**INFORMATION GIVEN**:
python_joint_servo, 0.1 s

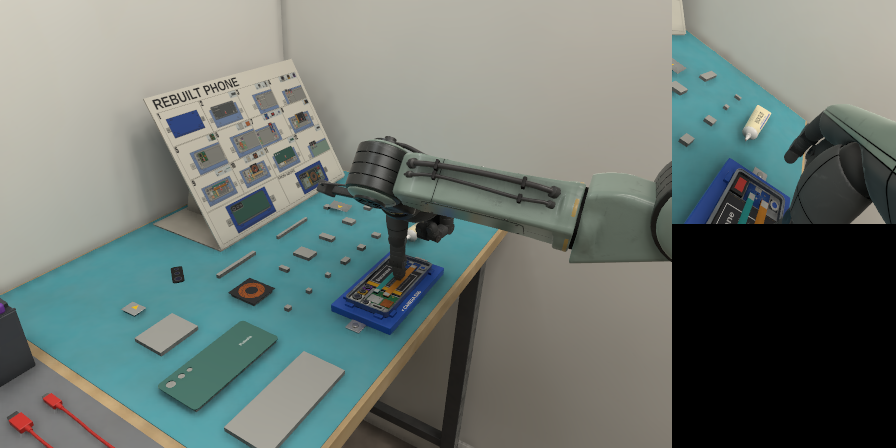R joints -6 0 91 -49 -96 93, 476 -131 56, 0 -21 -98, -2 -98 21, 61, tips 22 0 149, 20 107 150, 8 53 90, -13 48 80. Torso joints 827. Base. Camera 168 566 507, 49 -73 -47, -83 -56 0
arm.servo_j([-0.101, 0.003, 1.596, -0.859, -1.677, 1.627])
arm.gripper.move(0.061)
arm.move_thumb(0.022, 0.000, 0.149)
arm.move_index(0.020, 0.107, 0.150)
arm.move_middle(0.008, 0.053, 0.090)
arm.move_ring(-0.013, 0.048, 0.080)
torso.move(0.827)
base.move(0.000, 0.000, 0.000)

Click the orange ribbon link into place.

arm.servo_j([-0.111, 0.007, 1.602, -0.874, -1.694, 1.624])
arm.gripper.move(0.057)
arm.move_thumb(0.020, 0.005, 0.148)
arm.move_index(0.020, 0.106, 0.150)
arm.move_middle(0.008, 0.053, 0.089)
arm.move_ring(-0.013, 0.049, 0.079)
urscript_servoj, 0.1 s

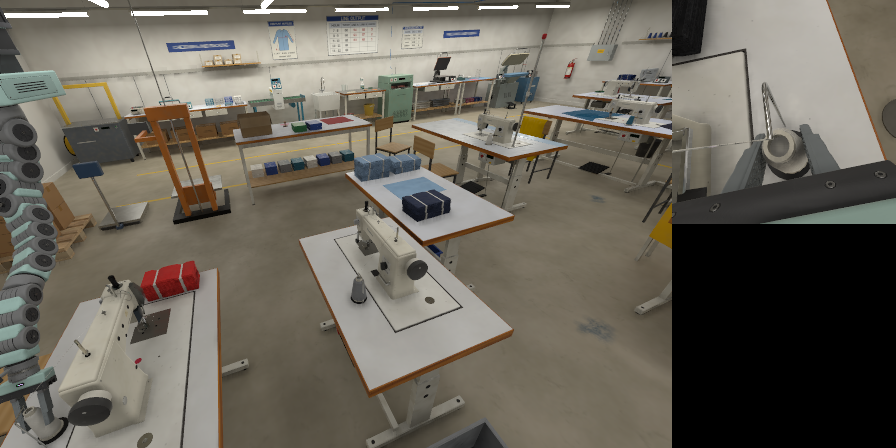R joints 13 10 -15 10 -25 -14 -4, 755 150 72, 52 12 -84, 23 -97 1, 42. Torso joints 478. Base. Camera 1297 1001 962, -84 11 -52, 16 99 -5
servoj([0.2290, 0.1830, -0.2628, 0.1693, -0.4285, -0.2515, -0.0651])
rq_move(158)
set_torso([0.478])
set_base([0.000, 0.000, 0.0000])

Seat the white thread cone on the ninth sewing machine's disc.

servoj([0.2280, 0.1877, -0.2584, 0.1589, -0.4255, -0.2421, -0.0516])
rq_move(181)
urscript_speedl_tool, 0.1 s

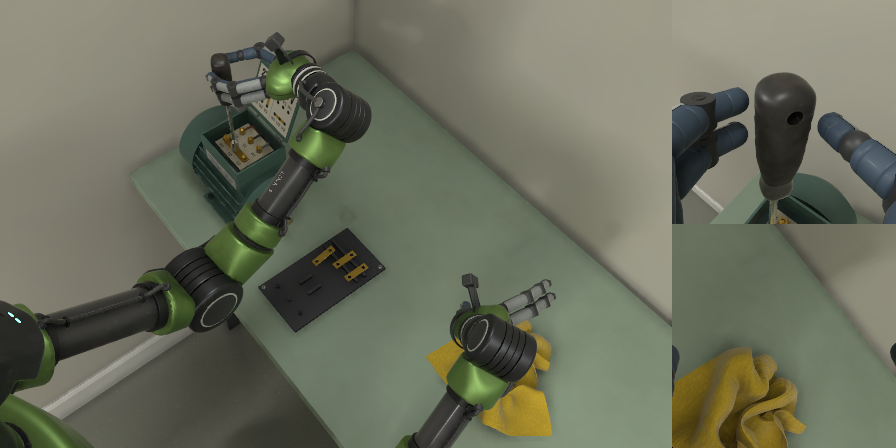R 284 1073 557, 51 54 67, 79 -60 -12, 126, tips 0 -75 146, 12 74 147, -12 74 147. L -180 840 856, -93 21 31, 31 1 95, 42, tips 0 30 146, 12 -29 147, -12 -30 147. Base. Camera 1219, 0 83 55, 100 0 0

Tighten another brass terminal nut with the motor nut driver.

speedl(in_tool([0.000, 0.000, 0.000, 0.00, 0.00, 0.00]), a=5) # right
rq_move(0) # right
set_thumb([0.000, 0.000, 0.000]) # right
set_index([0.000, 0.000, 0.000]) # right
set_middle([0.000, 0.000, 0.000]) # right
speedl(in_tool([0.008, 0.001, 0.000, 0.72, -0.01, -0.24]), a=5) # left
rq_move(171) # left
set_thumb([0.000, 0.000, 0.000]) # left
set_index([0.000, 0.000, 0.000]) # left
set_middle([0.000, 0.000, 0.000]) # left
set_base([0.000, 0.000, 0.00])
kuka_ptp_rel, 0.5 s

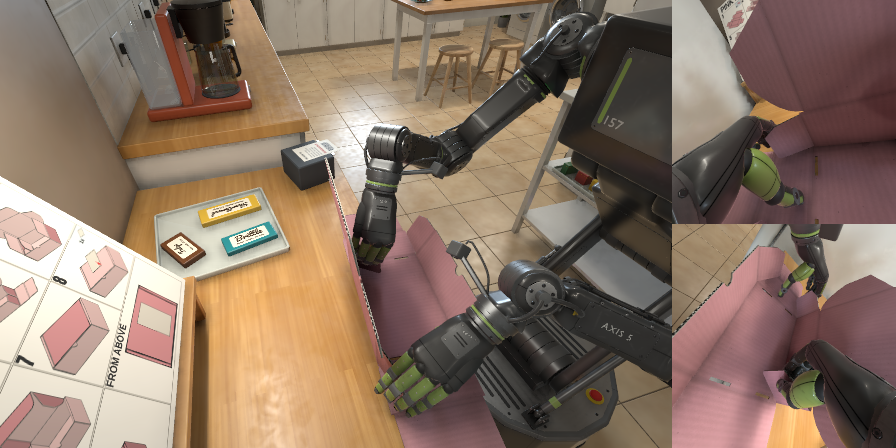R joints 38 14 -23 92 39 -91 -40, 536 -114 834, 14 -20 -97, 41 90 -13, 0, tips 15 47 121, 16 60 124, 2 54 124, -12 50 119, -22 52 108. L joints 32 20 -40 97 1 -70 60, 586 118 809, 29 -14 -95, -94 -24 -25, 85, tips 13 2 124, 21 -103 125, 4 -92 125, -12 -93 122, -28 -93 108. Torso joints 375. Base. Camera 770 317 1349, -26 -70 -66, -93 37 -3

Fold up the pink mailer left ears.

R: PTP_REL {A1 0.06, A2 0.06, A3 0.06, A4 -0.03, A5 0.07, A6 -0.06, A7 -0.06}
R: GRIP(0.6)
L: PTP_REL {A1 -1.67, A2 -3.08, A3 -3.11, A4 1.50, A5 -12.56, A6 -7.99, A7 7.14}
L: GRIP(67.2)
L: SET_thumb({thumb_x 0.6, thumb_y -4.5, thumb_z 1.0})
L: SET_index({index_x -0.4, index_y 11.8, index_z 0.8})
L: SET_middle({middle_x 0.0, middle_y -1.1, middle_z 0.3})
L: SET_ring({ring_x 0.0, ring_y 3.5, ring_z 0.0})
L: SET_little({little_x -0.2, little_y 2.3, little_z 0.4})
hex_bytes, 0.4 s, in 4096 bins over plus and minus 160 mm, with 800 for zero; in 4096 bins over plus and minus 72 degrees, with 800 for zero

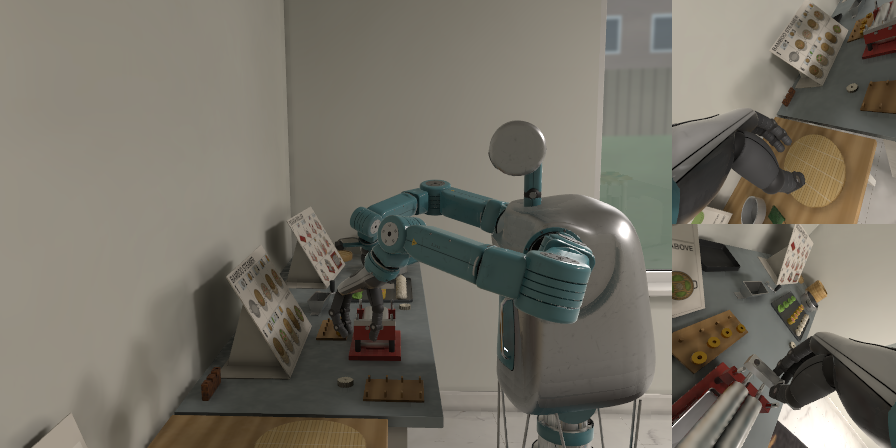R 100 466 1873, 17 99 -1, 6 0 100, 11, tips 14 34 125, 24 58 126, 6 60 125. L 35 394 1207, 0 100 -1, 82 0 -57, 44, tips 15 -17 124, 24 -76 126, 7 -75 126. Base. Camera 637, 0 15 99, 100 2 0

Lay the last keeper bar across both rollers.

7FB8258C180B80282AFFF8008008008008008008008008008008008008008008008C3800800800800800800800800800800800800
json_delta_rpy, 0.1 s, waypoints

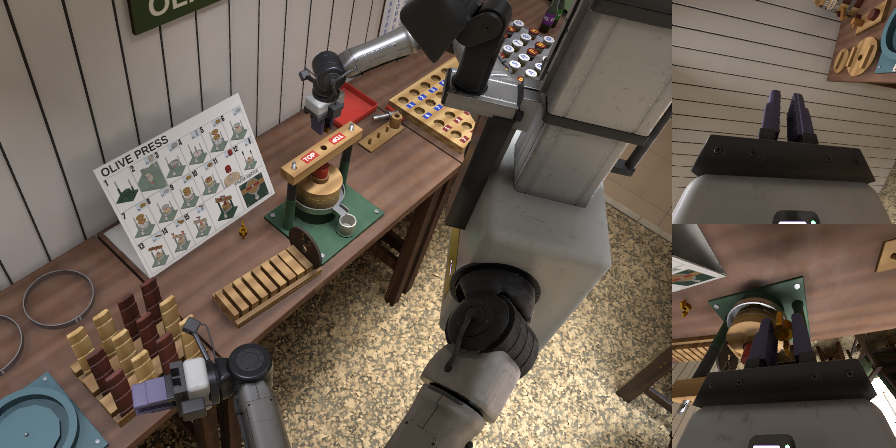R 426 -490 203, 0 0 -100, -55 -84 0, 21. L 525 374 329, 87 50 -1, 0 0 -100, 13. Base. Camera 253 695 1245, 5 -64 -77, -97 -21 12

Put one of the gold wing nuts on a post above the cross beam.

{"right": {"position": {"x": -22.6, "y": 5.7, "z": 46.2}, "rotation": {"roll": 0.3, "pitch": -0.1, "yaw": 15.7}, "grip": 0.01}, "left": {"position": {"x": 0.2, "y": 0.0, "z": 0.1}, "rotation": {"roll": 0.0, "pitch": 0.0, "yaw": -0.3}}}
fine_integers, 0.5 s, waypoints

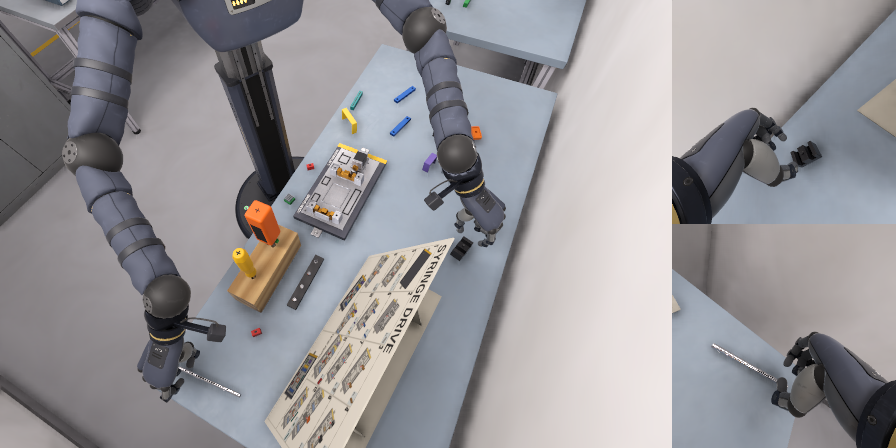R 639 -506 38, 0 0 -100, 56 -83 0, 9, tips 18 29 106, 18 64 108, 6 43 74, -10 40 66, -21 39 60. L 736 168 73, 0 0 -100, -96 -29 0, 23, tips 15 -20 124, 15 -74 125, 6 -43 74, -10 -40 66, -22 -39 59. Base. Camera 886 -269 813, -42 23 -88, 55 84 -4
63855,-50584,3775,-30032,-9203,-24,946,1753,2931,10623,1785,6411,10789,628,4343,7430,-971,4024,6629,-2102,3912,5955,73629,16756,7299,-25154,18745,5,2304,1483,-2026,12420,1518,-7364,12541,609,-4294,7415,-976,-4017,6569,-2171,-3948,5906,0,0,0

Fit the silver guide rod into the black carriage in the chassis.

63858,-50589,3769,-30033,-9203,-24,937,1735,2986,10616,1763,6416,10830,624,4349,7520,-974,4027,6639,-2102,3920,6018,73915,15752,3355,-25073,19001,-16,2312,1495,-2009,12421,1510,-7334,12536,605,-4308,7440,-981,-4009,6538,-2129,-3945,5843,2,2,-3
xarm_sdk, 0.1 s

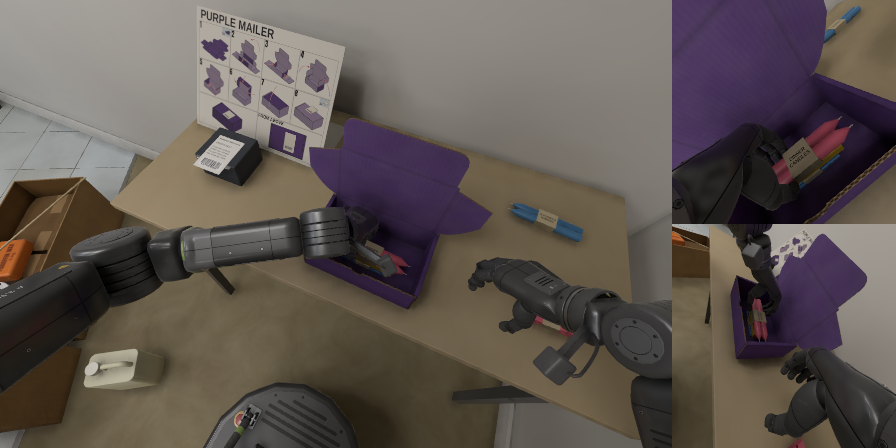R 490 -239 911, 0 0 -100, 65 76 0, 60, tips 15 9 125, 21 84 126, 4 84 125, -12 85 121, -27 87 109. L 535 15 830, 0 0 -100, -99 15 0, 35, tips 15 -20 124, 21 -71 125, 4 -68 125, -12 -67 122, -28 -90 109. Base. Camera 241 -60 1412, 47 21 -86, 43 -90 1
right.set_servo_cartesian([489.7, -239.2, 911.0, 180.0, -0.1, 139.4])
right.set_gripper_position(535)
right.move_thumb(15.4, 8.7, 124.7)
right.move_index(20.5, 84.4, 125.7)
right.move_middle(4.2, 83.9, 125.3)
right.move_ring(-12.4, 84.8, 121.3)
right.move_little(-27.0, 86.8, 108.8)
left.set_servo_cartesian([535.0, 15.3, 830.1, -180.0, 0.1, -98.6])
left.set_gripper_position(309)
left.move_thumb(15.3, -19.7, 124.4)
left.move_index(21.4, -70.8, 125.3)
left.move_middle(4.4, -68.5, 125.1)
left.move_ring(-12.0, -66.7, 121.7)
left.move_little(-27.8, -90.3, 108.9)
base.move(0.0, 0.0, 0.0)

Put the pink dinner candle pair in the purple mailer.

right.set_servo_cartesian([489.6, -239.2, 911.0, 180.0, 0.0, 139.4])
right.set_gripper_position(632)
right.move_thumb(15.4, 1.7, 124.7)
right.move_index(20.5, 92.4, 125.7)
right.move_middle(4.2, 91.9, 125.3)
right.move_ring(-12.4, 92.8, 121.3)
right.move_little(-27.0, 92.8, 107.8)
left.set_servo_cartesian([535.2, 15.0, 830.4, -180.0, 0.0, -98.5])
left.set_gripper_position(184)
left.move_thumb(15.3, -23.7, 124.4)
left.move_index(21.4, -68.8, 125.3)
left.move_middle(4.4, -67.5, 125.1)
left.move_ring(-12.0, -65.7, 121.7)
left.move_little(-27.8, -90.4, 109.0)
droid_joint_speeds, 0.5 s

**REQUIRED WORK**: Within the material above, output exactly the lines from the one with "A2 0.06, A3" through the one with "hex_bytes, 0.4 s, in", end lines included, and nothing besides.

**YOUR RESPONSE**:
R: PTP_REL {A1 0.06, A2 0.06, A3 0.06, A4 -0.03, A5 0.07, A6 -0.06, A7 -0.06}
R: GRIP(0.6)
L: PTP_REL {A1 -1.67, A2 -3.08, A3 -3.11, A4 1.50, A5 -12.56, A6 -7.99, A7 7.14}
L: GRIP(67.2)
L: SET_thumb({thumb_x 0.6, thumb_y -4.5, thumb_z 1.0})
L: SET_index({index_x -0.4, index_y 11.8, index_z 0.8})
L: SET_middle({middle_x 0.0, middle_y -1.1, middle_z 0.3})
L: SET_ring({ring_x 0.0, ring_y 3.5, ring_z 0.0})
L: SET_little({little_x -0.2, little_y 2.3, little_z 0.4})
hex_bytes, 0.4 s, in 4096 bins over plus and minus 160 mm, with 800 for zero; in 4096 bins over plus and minus 72 degrees, with 800 for zero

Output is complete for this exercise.